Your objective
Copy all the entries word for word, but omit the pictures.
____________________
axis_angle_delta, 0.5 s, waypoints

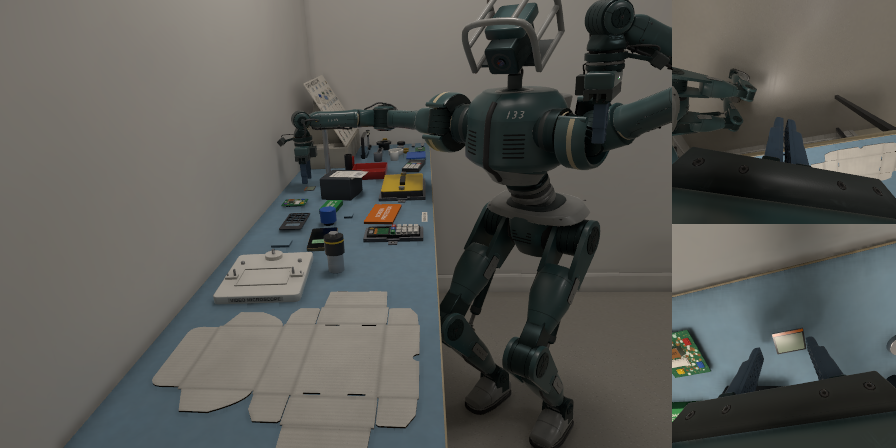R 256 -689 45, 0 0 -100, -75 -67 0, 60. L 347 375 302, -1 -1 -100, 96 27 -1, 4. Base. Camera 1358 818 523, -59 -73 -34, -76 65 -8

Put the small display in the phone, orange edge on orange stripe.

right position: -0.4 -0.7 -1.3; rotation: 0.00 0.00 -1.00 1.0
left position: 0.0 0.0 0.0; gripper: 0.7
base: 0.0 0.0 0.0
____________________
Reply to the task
axis_angle_delta, 0.5 s, waypoints

R 256 -689 45, 0 0 -100, -75 -67 0, 60. L 347 375 302, -1 -1 -100, 96 27 -1, 4. Base. Camera 1358 818 523, -59 -73 -34, -76 65 -8

Put the small display in the phone, orange edge on orange stripe.

right position: -0.4 -0.7 -1.3; rotation: 0.00 0.00 -1.00 1.0
left position: 0.0 0.0 0.0; gripper: 0.7
base: 0.0 0.0 0.0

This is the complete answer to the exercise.